"Vivre ensemble, c'est urgent": plusieurs milliers de personnes se sont rassemblées dimanche après-midi à Paris pour une manifestation contre l'islamophobie. Le défilé, dont le principe a fortement divisé le monde politique, vise à dénoncer les actes antimusulmans.

"Oui à la critique de la religion, non à la haine du croyant", "stop à l'islamophobie", "vivre ensemble, c'est urgent", pouvait-on lire sur des pancartes de manifestants réunis devant la Gare du Nord. Il y avait aussi de nombreux drapeaux français. "Solidarité avec les femmes voilées", ont encore scandé des participants.

Quelque 13'500 personnes ont marché dans la capitale, selon un comptage réalisé par le cabinet Occurence pour un collectif de médias, dont l'AFP. La mobilisation, initiée par plusieurs personnalités et organisations comme le Collectif contre l'islamophobie en France.

"On entend tout et n'importe quoi"

L'appel à manifester a été lancé le 1er novembre dans le quotidien "Libération", quatre jours après l'attaque d'une mosquée à Bayonne et sur fond de débat ravivé sur le port du voile et la laïcité. Revendiquée par un ancien militant d'extrême droite de 84 ans, l'attaque avait fait deux blessés graves.

Le message initial était de dire "STOP à l'islamophobie", à la "stigmatisation grandissante" des musulmans, victimes de "discriminations" et d'"agressions". "J'en ai marre que dans la rue on me dise 'Rentre dans ton pays'. Je suis française !", raconte Amina, informaticienne de 26 ans.

"On entend tout et n'importe quoi sur l'islam et sur les femmes voilées aujourd'hui. On essaie de stigmatiser les musulmans, de les mettre à l'écart de la société", renchérit Asmae Eumosid, une femme voilée de 29 ans venue d'Epinay-sur-Seine.
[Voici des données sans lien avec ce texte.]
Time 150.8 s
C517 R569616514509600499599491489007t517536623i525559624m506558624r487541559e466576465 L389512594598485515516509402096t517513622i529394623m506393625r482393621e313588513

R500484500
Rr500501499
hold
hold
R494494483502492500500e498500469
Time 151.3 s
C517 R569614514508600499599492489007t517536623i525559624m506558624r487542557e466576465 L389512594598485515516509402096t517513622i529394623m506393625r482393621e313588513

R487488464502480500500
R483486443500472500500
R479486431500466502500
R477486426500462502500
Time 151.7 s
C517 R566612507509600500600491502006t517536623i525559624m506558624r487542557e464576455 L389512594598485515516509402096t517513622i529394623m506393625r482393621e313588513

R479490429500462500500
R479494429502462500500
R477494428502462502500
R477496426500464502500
A Toulouse, Mouss Amokrane, chanteur du groupe Zebda, s'est joint à la mobilisation d'environ 200 personnes. "C'est flagrant, la multiplication, l'explosion des actes antimusulmans", regrette-t-il. A Marseille, un autre rassemblement a eu lieu avec quelques centaines de personnes - familles musulmanes, mais aussi syndicalistes et militants de gauche. La foule a scandé "nous sommes tous des enfants de la République".

Classe politique déchirée

Depuis l'appel à manifester, la classe politique se déchire au sujet de ce rassemblement dans un pays qui oscille entre les dénonciations de la "stigmatisation", dont seraient victimes les musulmans, et la contestation de la "radicalisation".
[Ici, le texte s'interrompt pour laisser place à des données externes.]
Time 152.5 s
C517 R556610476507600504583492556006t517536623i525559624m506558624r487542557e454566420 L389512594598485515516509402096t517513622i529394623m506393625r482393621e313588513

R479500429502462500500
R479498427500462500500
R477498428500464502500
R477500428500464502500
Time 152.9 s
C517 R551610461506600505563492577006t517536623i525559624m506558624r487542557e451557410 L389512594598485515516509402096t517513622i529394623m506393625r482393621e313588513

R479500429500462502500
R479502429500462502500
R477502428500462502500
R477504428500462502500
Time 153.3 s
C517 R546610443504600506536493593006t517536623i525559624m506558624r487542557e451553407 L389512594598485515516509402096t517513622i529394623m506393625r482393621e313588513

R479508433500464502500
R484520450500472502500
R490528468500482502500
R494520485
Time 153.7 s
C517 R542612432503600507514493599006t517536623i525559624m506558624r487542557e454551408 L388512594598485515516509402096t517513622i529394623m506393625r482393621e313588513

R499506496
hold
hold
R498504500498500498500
La notion-même d'"islamophobie", ainsi que l'identité de certains signataires de l'appel - comme le Collectif contre l'islamophobie (CCIF) accusé de liens avec les Frères musulmans -, ont conduit une partie de la gauche à ne pas s'y associer, notamment au Parti socialiste, ou à relativiser leur soutien initial, comme l'eurodéputé écologiste Yannick Jadot.

Plusieurs élus du parti de gauche radicale La France insoumise étaient en revanche présents. Son chef de file Jean-Luc Mélenchon a appelé avant le départ de la marche à ne pas "confondre quelques personnes avec la valeur de la cause qui est servie".

"Fins politiques"

Pour la présidente du parti d'extrême droite Rassemblement national Marine Le Pen, "tous ceux qui vont se rendre à cette manifestation seront main dans la main avec les islamistes, c'est-à-dire ceux qui développent dans notre pays une idéologie totalitaire qui vise à combattre les lois de la République française".

La députée Aurore Bergé, porte-parole du parti macroniste La République en Marche, s'est aussi élevée dimanche contre "une marche qui attaque l'Etat et qui utilise un terme (islamophobie) dont on sait bien qu'il est utilisé à des fins politiques". En revanche, "si demain il y avait une grande marche pour lutter contre le racisme sous toutes ces formes, nous serions les premiers à être présents".

La France est le pays d'Europe occidentale qui compte la plus importante communauté musulmane (7,5% de la population).